In one embodiment, data packing reduces processor demand during convolution through any one or more of reducing a number of load and store operations and reusing data already in close proximity to the processor.
In one embodiment data packing includes input data packing and output data packing. Input data packing includes pre-processing input data representing a digital image signal into an input channel block of contiguous memory. Output data packing includes convolving the input data representing the digital image signal into an output channel block of contiguous memory sized in accordance with an architecture of the convolution processor.
In one embodiment, pre-processing input data includes determining a size of the input channel block into which the input data is packed, wherein the size of the input channel block depends on the size of the output channel block, and further wherein the size of the output channel block depends on the architecture of the convolution processor.
In one embodiment, determining the size of the input channel block into which the data is packed further includes determining how many neighboring pixels in the digital image signal are to be used during convolution.
In one embodiment, preprocessing input data includes arranging multiple input channel blocks into contiguous memory for multi-layer convolution.
In one embodiment, convolving the input data representing the digital image signal into an output channel block of contiguous memory sized in accordance with an architecture of the convolution processor includes processing packed input data from the input channel block with a convolution kernel to produce output data packed into the output channel block, the output data representing the convolved digital image signal.
In one embodiment, processing packed input data from the input channel block with the convolution kernel includes transferring in a single load as many pixels from the input channel block as fill the available registers depending on the architecture of the convolution processor, and applying the convolution kernel to the register content until convolution is complete, and transferring the convolved content of the registers to the output channel block.
In one embodiment, applying the convolution kernel to the transferred pixels filling the available registers until convolution is complete includes processing each weight vector of a weight matrix sized in accordance with the architecture of the convolution processor and calculating register values containing an accumulation of a product of each weight vector with the values of the registers until all weight vector products have been accumulated.
In one embodiment, processing packed input data from the input channel block with the convolution kernel is repeated until all pixels from the input data packed into the input channel block have been transferred to the available registers and convolved.
Other features of the present invention will be apparent from the accompanying drawings and from the detailed description that follows.
The present invention is illustrated by way of example and not limitation in the figures of the accompanying drawings, in which like references indicate similar elements and in which:
Methods, processes, apparatus, machine-readable tangible storage media, and data processing systems for reducing processor demand during convolution using data packing are described herein.

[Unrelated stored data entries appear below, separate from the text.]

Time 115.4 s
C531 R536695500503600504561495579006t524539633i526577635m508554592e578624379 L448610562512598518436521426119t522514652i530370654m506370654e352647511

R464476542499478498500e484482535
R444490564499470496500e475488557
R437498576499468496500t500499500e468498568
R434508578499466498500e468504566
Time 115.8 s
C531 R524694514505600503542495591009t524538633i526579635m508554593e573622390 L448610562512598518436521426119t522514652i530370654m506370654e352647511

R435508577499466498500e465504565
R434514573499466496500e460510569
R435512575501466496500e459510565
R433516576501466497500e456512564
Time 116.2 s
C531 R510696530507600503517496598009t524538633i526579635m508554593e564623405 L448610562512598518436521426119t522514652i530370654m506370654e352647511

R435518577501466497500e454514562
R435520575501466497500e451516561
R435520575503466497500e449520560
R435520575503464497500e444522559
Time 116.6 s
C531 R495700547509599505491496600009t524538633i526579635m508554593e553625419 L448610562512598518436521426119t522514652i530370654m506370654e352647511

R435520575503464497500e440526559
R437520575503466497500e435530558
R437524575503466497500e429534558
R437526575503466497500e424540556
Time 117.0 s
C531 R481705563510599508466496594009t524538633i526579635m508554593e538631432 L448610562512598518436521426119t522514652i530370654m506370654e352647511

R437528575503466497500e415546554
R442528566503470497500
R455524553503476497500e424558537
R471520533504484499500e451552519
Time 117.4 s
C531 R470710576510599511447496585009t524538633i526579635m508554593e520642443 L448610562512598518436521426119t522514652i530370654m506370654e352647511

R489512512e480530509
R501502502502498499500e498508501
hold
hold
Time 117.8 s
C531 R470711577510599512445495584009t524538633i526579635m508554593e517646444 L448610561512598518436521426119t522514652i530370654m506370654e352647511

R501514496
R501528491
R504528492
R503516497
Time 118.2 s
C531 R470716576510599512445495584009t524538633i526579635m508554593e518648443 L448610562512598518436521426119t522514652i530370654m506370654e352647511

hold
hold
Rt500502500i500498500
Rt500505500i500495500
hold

In the following description, numerous specific details are set forth to provide thorough explanation of embodiments of the present invention. It will be apparent, however, to one skilled in the art, that embodiments of the present invention may be practiced without these specific details. In other instances, well-known components, structures, and techniques have not been shown in detail in order not to obscure the understanding of this description.
Reference in the specification to “one embodiment” or “an embodiment” means that a particular feature, structure, or characteristic described in connection with the embodiment can be included in at least one embodiment of the invention. The appearances of the phrase “in one embodiment” in various places in the specification do not necessarily all refer to the same embodiment.

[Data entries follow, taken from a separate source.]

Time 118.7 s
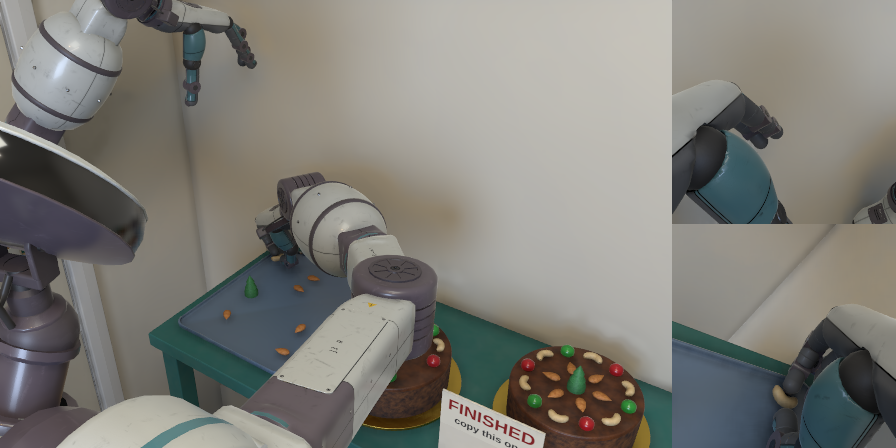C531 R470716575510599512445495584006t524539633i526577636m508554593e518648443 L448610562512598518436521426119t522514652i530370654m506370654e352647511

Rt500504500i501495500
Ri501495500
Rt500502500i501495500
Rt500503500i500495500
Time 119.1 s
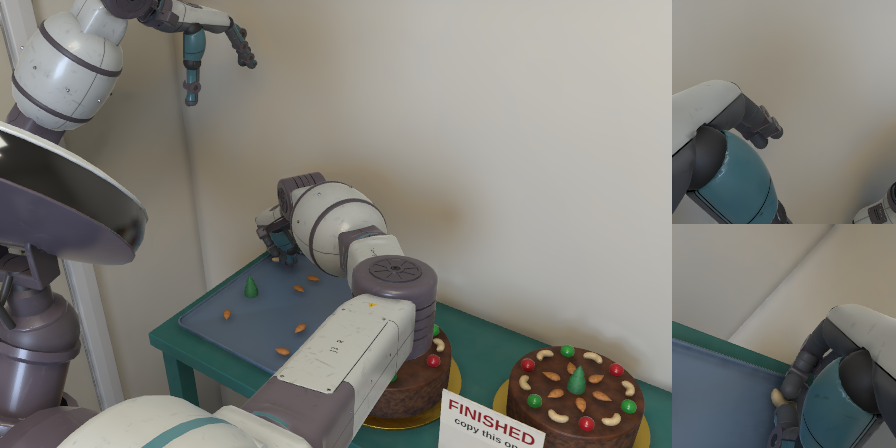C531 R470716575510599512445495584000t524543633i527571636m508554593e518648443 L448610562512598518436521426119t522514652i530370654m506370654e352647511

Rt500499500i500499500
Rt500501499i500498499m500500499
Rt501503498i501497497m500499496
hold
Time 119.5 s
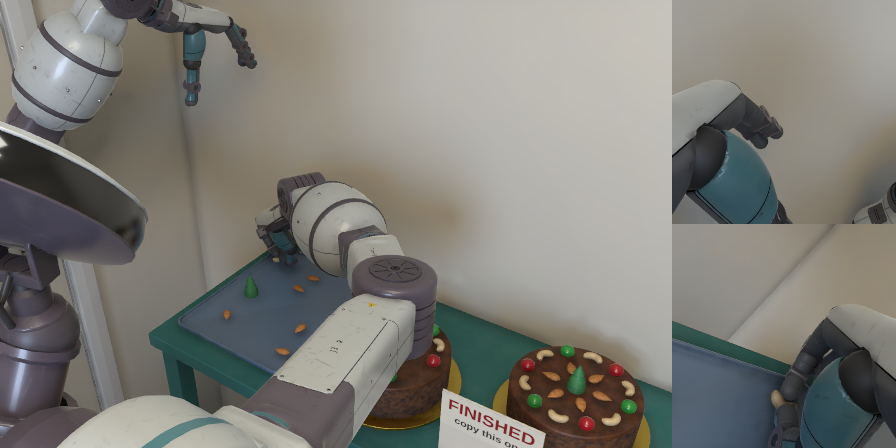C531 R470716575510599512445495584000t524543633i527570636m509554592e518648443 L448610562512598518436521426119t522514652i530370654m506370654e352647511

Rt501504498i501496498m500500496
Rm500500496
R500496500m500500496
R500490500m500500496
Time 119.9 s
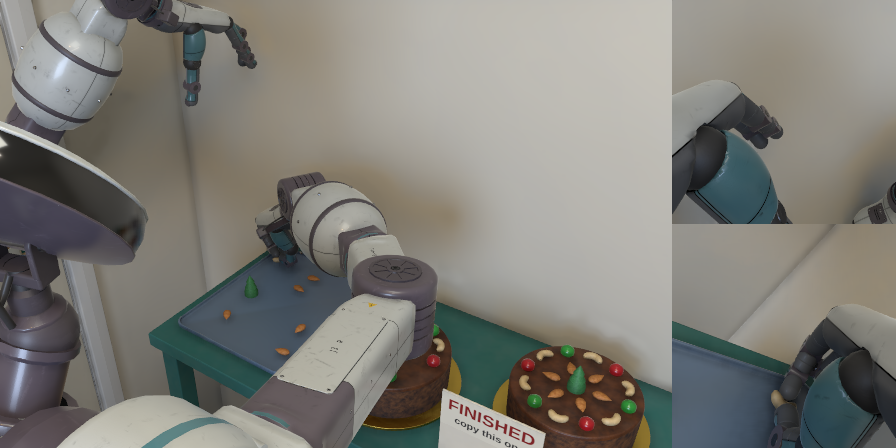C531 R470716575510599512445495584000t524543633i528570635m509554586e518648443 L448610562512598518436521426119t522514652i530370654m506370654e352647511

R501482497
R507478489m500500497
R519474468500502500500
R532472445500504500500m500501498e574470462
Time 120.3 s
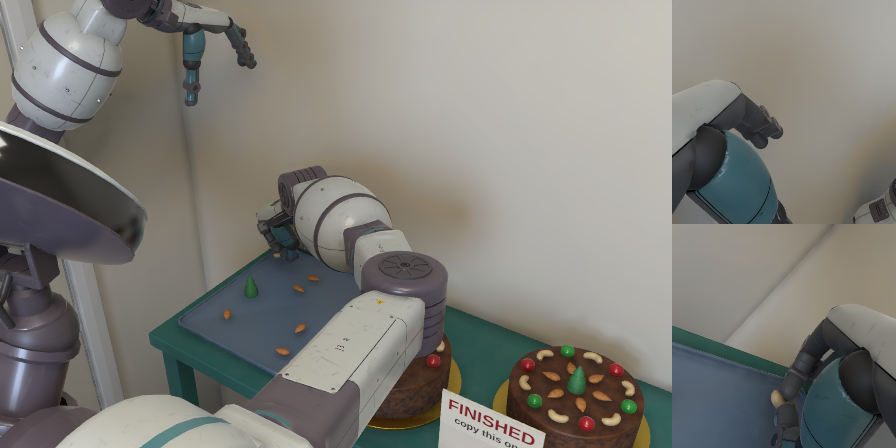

The processes depicted in the figures that follow, are performed by processing logic that comprises hardware (e.g. circuitry, dedicated logic, etc.), software (such as is run on a general-purpose computer system or a dedicated machine), or a combination of both. Although the processes are described below in terms of some sequential operations, it should be appreciated that some of the operations described may be performed in different order. Moreover, some operations may be performed in parallel rather than sequentially.
Unlike most convolution processing, embodiments of the present invention facilitate reducing processor demand during convolution using data packing. Data packing provides a number of advantages when processing an input channel with a convolution kernel. Aside from performance advantages, data packing allows the processing tasks that depend on convolution, such as character and face recognition and other feature discrimination tasks, obtain results in near real-time while conserving power consumption and preserving the battery life of the device in which the convolution processes are carried out.
In one embodiment, the convolution kernel 104 is a predetermined set of weights obtained during training a neural network for such tasks as character or face recognition, or other type of task associated with digital image processing. The set of weights are typically in the form of a weight matrix having a dimension associated with the task for which it was trained.
In one embodiment, a pre-processor component 108 processes the image stack contained in the input channels to generate packed input 110. The packed input 110 is contained in an input channel block to contain as much of the image stack of data as is needed to insure that the pipeline of data needed for convolution is continuous and to reduce the convolution processor 112 demands during convolution. In one embodiment, the pre-processor 108 processing includes weight packing 103 to pack kernel weights 101 into packed convolution kernel weights 104, where the weight matrix is packed to match the order of computation induced by the packed input 110.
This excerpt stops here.